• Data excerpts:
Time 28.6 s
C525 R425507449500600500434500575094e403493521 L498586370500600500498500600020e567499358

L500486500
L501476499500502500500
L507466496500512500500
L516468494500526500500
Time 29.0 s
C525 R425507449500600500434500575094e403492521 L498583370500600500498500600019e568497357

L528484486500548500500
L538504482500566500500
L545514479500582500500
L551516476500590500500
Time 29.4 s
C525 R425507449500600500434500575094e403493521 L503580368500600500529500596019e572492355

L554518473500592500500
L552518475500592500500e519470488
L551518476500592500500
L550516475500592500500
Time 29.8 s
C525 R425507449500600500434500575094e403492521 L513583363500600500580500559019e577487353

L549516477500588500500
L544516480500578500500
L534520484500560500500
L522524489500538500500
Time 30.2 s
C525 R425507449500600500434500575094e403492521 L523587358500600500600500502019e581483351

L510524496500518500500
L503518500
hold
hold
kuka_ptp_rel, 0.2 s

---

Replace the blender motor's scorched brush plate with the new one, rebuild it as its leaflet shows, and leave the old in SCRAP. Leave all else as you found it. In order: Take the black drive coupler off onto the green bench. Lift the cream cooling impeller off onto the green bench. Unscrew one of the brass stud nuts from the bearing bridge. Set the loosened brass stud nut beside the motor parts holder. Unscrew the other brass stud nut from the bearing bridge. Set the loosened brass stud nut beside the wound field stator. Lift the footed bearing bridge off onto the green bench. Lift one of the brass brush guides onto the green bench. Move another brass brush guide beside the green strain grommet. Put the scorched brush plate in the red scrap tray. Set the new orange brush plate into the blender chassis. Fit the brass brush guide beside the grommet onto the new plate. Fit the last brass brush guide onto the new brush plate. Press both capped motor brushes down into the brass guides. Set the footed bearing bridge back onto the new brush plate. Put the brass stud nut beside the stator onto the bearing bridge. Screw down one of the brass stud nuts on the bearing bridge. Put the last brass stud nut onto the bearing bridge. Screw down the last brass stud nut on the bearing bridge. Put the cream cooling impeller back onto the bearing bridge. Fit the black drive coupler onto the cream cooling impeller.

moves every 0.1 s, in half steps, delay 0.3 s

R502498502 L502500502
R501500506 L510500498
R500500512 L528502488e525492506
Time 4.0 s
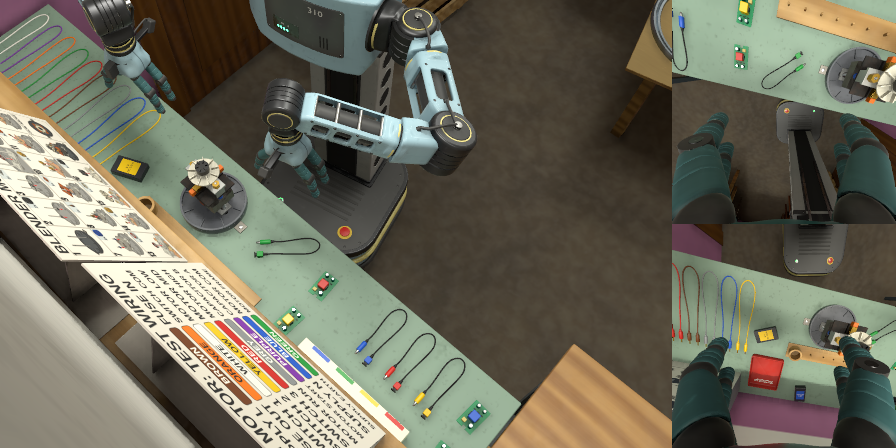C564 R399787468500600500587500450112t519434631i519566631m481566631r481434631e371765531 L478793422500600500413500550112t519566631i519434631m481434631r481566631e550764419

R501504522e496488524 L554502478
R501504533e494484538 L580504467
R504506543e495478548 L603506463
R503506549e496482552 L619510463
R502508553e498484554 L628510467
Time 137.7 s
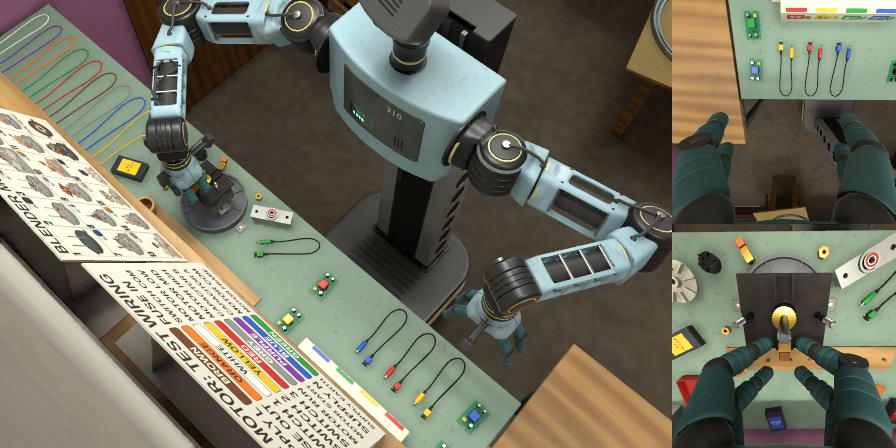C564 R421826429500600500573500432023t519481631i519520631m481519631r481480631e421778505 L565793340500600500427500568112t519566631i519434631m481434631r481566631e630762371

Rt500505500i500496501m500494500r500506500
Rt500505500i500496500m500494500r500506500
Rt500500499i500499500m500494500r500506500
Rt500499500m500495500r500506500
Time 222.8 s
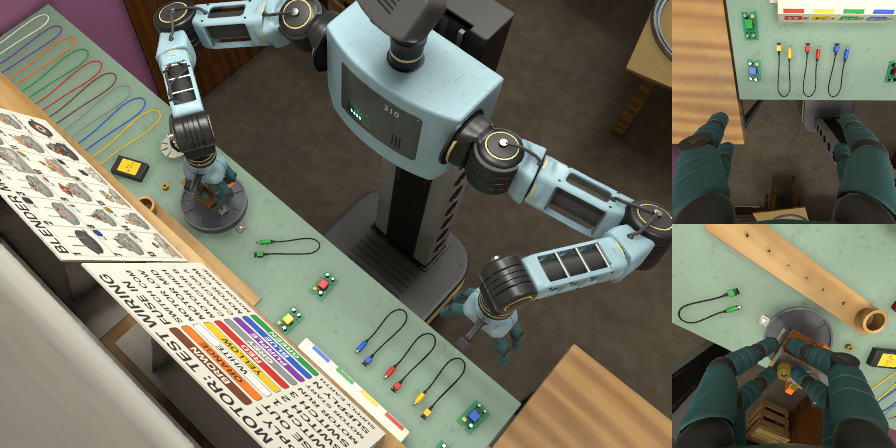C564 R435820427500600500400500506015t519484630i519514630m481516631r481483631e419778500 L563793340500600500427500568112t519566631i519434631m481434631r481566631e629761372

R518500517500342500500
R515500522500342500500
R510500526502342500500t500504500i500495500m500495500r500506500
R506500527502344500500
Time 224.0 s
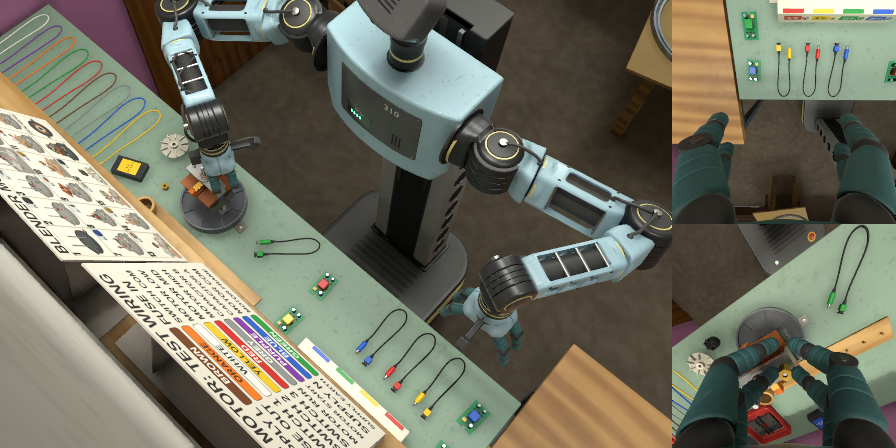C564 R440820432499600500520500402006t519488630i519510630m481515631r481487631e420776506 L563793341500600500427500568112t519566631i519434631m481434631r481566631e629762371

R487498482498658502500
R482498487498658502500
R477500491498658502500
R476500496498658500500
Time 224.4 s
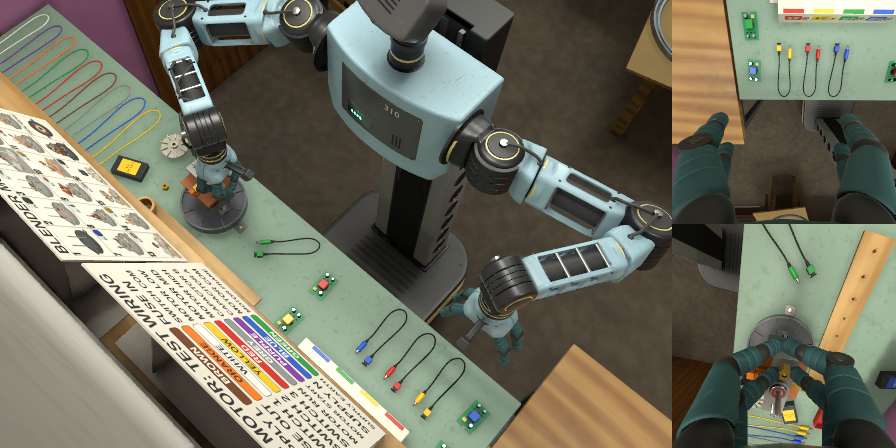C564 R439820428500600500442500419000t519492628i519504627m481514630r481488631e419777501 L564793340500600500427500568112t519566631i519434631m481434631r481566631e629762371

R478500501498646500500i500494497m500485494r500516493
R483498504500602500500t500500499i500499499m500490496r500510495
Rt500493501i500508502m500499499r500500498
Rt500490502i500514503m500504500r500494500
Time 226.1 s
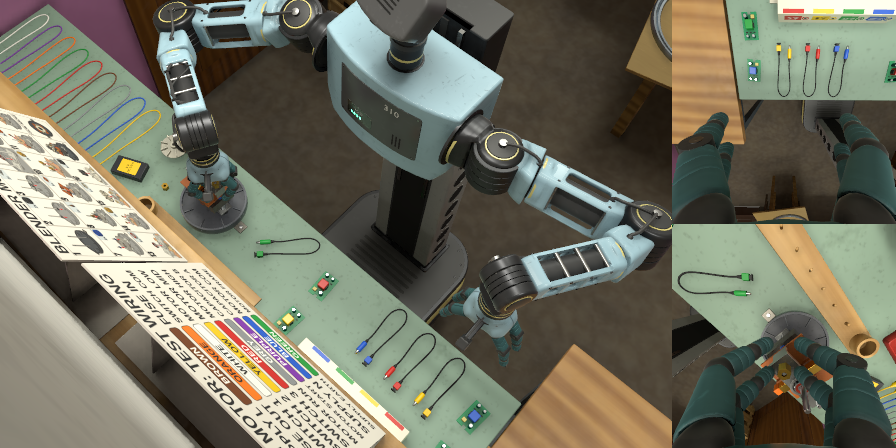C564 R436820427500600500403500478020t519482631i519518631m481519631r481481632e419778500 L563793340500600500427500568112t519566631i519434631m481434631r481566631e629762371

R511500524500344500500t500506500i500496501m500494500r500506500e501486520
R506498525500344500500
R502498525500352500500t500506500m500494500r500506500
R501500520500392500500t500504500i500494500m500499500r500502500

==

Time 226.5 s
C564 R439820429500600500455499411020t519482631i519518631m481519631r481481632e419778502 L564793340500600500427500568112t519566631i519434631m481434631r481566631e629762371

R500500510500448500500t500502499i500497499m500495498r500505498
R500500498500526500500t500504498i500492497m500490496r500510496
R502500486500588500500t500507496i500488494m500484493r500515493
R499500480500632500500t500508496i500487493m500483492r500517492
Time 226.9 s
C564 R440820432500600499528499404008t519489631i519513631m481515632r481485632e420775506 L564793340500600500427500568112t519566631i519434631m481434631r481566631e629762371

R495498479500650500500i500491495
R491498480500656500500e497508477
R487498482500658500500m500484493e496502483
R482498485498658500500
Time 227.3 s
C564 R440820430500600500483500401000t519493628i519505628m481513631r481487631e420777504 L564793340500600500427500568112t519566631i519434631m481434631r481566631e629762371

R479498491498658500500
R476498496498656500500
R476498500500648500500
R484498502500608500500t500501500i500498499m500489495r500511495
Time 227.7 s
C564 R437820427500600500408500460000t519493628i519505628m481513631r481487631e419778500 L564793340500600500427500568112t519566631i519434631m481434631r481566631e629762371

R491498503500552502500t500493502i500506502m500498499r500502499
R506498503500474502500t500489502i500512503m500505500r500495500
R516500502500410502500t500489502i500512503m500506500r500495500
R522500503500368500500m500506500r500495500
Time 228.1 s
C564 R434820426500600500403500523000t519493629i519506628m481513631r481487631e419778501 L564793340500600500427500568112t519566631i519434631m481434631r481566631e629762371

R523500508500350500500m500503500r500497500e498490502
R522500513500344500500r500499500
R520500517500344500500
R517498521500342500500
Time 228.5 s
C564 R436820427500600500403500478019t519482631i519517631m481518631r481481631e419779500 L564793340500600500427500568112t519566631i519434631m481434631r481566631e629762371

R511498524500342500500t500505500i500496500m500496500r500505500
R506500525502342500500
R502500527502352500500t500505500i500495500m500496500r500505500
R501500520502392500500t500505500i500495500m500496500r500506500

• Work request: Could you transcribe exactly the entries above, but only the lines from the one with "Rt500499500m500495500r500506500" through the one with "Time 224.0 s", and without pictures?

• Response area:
Rt500499500m500495500r500506500
Time 222.8 s
C564 R435820427500600500400500506015t519484630i519514630m481516631r481483631e419778500 L563793340500600500427500568112t519566631i519434631m481434631r481566631e629761372

R518500517500342500500
R515500522500342500500
R510500526502342500500t500504500i500495500m500495500r500506500
R506500527502344500500
Time 224.0 s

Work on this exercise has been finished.